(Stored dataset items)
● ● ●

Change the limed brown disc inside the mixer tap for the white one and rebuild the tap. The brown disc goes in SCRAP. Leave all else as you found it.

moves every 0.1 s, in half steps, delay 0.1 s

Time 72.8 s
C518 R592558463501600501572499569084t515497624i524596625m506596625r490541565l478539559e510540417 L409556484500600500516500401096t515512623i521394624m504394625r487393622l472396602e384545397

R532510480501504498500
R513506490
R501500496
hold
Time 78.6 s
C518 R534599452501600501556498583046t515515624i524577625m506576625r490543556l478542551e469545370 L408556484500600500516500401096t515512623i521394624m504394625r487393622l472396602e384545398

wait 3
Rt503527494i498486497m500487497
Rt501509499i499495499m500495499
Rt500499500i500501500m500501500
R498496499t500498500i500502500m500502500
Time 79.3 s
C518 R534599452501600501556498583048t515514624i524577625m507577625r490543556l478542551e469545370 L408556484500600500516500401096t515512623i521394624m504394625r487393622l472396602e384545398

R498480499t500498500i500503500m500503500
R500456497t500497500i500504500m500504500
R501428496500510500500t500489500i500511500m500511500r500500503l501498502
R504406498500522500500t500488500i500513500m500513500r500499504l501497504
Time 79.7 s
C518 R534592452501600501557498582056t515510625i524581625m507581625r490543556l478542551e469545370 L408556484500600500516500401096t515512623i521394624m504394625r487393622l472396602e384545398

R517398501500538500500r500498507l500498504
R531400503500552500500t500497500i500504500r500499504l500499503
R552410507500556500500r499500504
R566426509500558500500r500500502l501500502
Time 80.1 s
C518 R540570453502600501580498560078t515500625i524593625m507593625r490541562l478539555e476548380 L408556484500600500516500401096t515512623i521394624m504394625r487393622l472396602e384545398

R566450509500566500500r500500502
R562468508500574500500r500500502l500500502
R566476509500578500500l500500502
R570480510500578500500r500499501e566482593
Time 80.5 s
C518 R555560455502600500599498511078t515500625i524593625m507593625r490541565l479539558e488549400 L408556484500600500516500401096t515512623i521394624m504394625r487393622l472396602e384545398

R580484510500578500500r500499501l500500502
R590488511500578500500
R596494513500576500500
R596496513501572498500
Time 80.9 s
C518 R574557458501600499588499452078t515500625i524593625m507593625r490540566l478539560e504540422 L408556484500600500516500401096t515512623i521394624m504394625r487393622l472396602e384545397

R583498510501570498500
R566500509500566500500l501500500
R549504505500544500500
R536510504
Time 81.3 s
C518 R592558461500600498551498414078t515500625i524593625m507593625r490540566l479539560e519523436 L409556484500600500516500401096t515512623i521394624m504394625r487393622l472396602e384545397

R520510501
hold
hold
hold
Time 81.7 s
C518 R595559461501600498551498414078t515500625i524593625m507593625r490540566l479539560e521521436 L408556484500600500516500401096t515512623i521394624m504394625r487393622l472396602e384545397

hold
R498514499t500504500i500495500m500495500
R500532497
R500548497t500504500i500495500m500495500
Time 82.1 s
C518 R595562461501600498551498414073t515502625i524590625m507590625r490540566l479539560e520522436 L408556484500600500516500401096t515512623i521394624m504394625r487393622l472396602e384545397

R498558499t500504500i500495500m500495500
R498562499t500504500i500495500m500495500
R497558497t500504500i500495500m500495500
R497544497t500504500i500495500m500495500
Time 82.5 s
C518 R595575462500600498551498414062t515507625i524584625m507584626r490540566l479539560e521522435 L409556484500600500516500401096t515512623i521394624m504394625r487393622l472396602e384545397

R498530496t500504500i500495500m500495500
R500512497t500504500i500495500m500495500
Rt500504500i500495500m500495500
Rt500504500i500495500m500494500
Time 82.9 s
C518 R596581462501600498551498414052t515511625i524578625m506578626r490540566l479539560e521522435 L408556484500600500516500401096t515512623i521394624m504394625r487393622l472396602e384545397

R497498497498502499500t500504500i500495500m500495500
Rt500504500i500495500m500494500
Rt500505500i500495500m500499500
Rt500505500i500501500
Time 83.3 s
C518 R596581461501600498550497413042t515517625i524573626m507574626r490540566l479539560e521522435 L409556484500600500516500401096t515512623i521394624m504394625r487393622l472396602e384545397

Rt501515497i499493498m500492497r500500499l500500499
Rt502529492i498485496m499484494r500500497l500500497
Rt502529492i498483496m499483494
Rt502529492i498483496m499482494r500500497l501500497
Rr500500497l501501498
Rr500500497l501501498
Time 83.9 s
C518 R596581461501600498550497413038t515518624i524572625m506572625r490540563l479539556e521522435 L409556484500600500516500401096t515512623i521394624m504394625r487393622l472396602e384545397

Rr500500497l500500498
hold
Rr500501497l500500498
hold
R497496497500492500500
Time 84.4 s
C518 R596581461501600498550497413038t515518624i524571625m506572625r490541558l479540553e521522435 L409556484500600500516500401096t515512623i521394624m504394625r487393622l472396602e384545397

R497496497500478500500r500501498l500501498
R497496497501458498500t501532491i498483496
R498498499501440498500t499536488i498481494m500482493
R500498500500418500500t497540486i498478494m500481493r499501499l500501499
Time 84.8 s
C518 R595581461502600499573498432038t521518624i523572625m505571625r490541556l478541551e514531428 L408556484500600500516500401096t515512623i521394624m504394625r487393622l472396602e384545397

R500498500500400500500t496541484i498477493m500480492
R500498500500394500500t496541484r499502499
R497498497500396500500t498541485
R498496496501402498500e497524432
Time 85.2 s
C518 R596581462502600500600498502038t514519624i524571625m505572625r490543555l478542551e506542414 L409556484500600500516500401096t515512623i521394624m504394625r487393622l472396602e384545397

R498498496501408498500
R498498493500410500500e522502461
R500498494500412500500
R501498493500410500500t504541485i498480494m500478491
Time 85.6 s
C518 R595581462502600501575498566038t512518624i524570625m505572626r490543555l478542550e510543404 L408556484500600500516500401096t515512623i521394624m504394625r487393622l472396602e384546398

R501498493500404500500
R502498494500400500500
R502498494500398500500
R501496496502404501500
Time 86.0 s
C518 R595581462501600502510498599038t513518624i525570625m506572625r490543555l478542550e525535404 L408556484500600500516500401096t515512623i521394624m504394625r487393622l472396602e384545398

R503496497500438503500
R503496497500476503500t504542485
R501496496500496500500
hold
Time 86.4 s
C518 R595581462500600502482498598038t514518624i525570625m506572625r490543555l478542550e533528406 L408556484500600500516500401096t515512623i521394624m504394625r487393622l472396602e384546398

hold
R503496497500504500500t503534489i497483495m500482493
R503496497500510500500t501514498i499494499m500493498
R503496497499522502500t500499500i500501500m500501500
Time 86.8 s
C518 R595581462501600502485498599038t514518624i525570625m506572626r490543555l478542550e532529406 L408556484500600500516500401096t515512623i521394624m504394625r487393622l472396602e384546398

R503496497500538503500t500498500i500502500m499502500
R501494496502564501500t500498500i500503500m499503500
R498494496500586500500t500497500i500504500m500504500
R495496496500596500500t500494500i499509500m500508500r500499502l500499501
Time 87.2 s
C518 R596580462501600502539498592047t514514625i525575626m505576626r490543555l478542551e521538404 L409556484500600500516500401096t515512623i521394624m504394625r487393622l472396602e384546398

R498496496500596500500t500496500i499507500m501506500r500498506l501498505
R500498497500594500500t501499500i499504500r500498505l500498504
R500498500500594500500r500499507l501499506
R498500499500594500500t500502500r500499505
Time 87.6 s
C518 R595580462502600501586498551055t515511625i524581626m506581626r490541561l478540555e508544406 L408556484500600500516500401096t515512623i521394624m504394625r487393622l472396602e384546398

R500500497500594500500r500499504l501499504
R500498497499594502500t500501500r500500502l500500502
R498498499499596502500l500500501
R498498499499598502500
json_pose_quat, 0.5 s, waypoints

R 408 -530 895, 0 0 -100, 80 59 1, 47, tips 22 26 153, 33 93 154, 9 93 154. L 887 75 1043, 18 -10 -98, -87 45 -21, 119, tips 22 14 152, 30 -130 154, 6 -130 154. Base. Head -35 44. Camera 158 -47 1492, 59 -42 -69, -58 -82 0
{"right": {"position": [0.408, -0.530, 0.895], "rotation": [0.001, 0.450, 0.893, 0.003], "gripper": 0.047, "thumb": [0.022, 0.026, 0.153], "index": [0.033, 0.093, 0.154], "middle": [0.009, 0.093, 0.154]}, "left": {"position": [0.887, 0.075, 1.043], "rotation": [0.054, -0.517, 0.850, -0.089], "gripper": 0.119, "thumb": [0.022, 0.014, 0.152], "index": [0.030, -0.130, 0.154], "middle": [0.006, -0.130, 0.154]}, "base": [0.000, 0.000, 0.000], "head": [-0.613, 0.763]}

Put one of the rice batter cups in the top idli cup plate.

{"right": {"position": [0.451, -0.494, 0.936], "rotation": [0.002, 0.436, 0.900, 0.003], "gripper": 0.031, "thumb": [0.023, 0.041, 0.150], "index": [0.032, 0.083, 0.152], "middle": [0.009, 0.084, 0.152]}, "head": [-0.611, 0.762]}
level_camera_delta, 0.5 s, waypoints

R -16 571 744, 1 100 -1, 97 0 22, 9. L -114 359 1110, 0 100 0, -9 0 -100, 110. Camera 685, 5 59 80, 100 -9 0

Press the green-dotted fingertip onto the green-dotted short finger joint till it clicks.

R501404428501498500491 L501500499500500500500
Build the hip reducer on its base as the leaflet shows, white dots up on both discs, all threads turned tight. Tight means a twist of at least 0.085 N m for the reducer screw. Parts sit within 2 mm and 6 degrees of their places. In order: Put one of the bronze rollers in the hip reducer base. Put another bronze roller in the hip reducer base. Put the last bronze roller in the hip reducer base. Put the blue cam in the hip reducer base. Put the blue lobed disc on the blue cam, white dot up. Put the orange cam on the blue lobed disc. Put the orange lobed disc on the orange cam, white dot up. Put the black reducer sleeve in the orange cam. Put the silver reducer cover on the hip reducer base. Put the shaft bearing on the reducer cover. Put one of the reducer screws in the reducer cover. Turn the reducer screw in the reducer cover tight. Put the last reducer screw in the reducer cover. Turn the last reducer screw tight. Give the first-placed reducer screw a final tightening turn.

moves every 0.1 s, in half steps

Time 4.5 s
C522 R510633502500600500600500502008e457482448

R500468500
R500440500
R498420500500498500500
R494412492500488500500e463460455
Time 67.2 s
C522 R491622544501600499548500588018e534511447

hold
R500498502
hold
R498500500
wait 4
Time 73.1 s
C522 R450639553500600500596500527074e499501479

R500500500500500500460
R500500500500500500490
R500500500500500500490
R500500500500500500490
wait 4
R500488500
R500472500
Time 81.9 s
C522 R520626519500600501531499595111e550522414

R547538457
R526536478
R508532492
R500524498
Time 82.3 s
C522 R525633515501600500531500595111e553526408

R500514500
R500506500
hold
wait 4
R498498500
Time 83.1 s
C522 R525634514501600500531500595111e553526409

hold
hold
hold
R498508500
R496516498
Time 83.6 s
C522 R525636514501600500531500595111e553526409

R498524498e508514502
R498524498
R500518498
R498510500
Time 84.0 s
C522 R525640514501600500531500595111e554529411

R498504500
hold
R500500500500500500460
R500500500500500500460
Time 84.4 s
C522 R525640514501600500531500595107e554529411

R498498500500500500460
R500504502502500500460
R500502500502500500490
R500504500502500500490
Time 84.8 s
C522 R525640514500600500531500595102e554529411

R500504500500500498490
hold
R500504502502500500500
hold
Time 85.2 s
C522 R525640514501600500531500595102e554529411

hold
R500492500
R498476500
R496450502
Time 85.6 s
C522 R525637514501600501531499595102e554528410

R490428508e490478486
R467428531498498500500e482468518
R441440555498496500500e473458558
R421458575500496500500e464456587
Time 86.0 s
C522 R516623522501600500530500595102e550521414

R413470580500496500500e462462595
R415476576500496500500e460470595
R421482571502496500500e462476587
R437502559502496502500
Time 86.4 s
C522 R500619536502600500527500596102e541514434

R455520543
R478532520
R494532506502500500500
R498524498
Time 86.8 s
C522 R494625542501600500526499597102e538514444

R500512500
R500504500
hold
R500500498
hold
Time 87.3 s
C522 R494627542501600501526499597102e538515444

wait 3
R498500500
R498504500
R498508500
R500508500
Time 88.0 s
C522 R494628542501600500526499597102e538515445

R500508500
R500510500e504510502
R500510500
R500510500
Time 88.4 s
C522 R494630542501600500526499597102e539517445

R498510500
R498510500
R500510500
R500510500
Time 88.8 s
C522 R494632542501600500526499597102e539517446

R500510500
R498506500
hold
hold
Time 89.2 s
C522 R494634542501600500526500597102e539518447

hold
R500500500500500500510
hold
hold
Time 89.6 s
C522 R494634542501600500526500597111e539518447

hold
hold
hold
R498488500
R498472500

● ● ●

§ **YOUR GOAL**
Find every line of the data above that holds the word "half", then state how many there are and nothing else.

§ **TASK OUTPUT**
2